Why MTN Uganda’s IPO has failed to beat its target

Wim Vanhelleputte

Wim Vanhelleputte

All indications are that the MTN Uganda’s six-week sale of shares to the public, which closed on November 22, performed below expectations, and that suggestions to extend the sale had been laid on the table. 

MTN’s sale of the shares, sometimes known as the Initial Public Offer (IPO), was expected to bring at least 108,000 new shareholders to the market. By the close of the IPO on Monday, that number had just passed 60,000. The finer details of the IPO will be released on December 3, but some experts say that this will be the first undersubscribed IPO in a long time in Uganda.

The company was expected to collect $250 million from the IPO, but there are indications that the figure will be far below that target. Ultimately, MTN’s performance was hurt by a cocktail of factors, both internal and external.

Let’s start with the external factors. From the time discussions between the government of Uganda and MTN Uganda over the need for the telecom company to sell its shares to the public started more than two years ago, everything pointed to the company being arm-twisted on this policy directive.

MTN Uganda had given indications that it did not feel comfortable listing on the Uganda Securities Exchange. Listing shares obviously comes with sharing the cherry pie of the Ugandan market, which the telecom company has dominated for more than a decade.

Also, placing the company on the Uganda Securities Exchange would subject the telecom giant to intense scrutiny, and ultimately open it up to applause and criticism in equal measure.

As part of the requirements to renew MTN Uganda’s license, the Uganda Communications Commission ordered the telecom company to list 20 per cent of its shares to the public. Considering this is the largest company in the country in terms of revenue generation, a 20 per cent stake was always a huge figure.

For a country like Uganda where trading in shares is not a popular business venture among the public – only 42,000 investors (both retail and institutional existed on the Uganda Securities Exchange before the MTN IPO was launched – floating 20 per cent shares was always going to be a hard sell.

The timing was also not that perfect. Uganda’s economy is still emerging from the impact of the Covid-19 pandemic. Lockdown measures are still in place. Schools are still closed while the nightlife – one of the country’s popular tourism sectors – remains largely quiet.

Many Ugandans, who have either lost jobs or taken salary cuts, lack disposable income to invest in shares. The performance of the Uganda Securities Exchange has also not excited potential investors.

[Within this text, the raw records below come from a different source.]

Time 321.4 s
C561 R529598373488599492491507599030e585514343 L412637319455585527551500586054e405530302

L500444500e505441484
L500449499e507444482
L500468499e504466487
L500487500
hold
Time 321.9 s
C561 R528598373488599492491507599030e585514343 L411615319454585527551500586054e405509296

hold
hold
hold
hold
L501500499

A number of counters such as Umeme, Uganda Clays and National Insurance Corporation are trading at levels below their IPO prices.

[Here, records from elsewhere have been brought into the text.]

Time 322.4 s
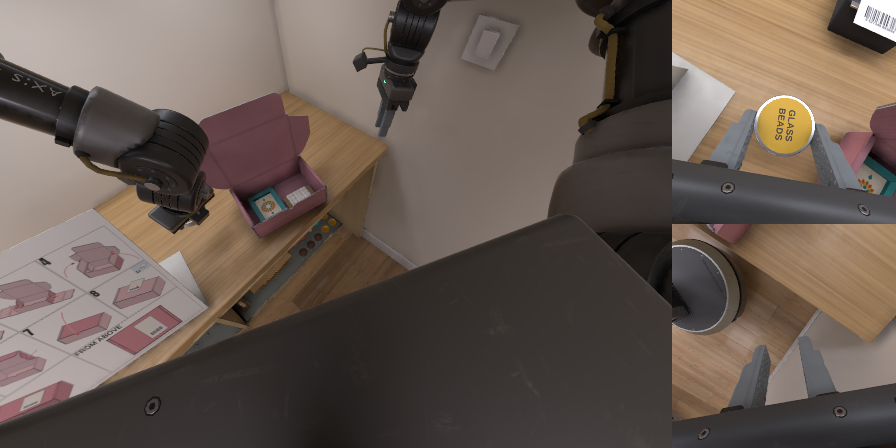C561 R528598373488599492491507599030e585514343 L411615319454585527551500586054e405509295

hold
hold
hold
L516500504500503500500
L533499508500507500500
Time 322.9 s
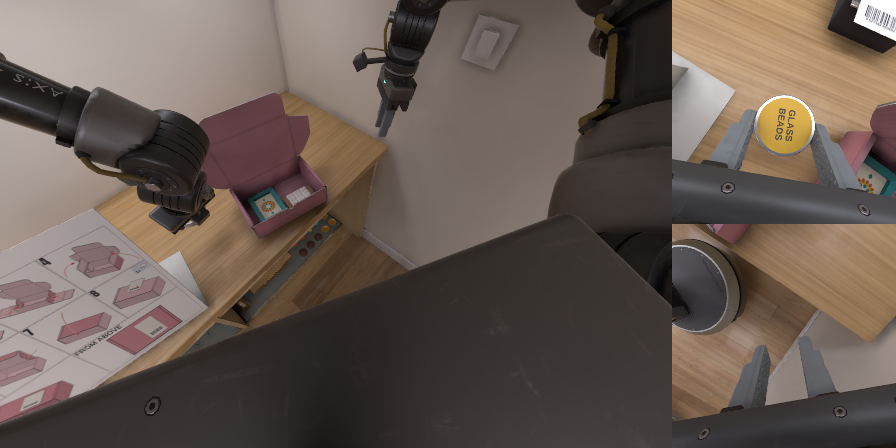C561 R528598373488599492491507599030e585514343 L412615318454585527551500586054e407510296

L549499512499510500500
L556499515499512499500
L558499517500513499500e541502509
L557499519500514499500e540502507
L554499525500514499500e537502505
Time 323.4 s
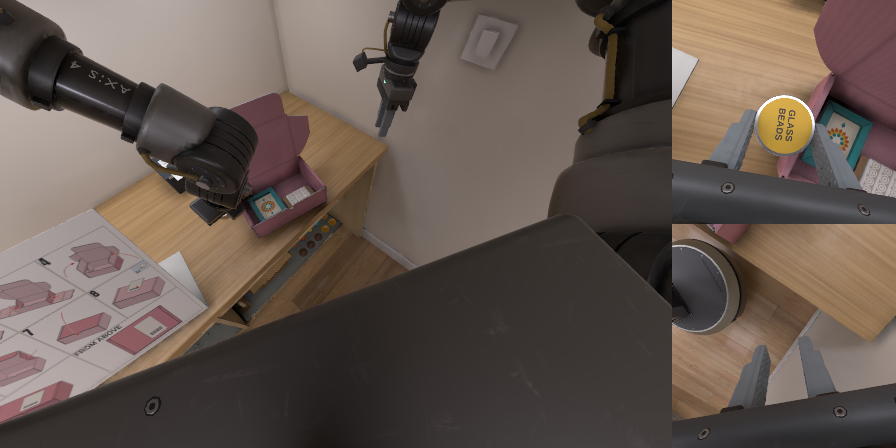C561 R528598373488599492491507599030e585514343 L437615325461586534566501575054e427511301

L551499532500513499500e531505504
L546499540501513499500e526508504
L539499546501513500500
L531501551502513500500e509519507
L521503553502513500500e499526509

Even when companies have strong fundamental factors for future growth, the fact that the securities exchange has few retail investors means that share prices can hardly move upwards.

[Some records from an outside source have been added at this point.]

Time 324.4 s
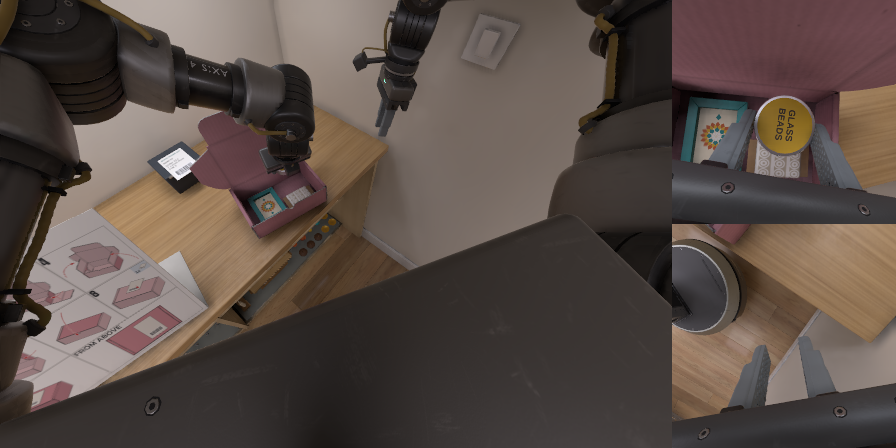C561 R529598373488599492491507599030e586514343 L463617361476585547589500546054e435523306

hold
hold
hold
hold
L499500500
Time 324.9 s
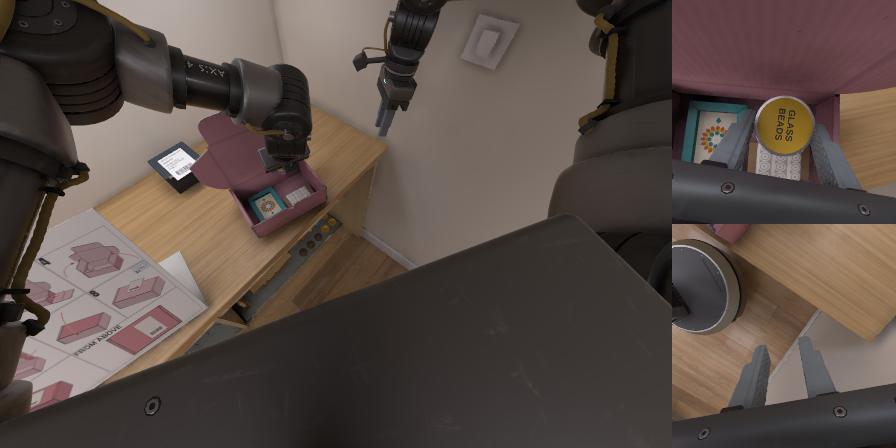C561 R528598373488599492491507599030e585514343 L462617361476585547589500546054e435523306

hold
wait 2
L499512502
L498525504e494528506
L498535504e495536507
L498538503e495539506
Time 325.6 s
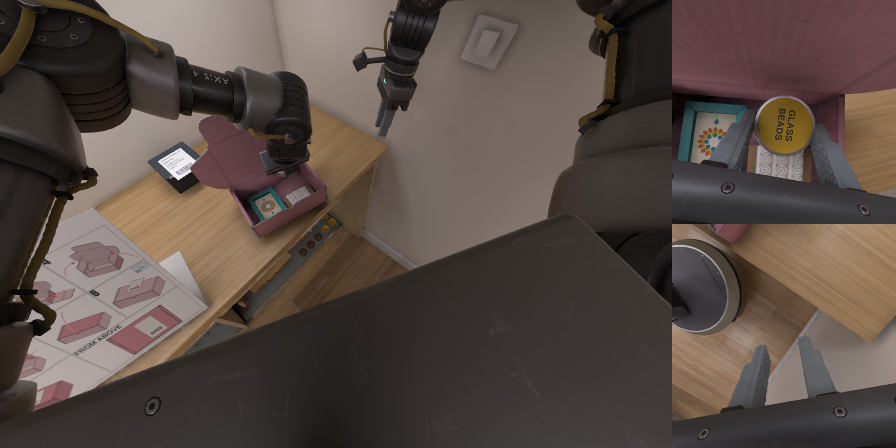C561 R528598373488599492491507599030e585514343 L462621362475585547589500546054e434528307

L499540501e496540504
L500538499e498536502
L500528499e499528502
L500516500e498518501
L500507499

Ugandans hardly look at a company’s fundamentals to make investment decisions on whether to buy shares or not. They tend to move with a wave, such as Safaricom’s IPO in 2008.

This creates a major problem of being ignorant about the company. The MTN IPO has received a lot of criticism on social media platforms, some of which has been biased and based on lack of understanding of the stock.

However, to blame MTN’s poor performance on external factors would be unfair. The under-subscription has everything to do with MTN’s internal decisions as it was with the external factors.

MTN’s public education of the IPO appeared weak at times, and there was an indication that it took the market for granted. Road shows, where investors were to be educated on the IPO, also faced the challenge of respecting government’s standard operating procedures of limiting gatherings to 200 people.

However, the telecom company did not do enough to use the other easier available channels to educate the public. At least two things came up in different social media platforms – the price of the share and whether mobile money was part of the products that formed part of the IPO.

There is an argument that the MTN share price of Shs 200 had been overpriced. And it appeared that MTN had taken this decision so that more retail investors can hold onto its stock in case the share price drops in the early weeks of its listing, which appears is what will happen.

A lawsuit by maverick lawyer Male Mabirizi questioning the legality of the MTN IPO had the potential to scare international investors. Stocks do not like such noise, and the chances of investors getting worried is high. Mabirizi’s lawsuit and the social media firestorm that accompanied MTN’s IPO appeared to scare away investors.

MTN appeared to have acted too late to tackle these problems. When the telecom company announced that it had raised the share purchase cap to Shs 20 million, up from Shs 5 million, three days to the closure of the IPO, as part of a last-minute attempt to salvage the stock, and get more investors to make a huge swoop, it was too little too late.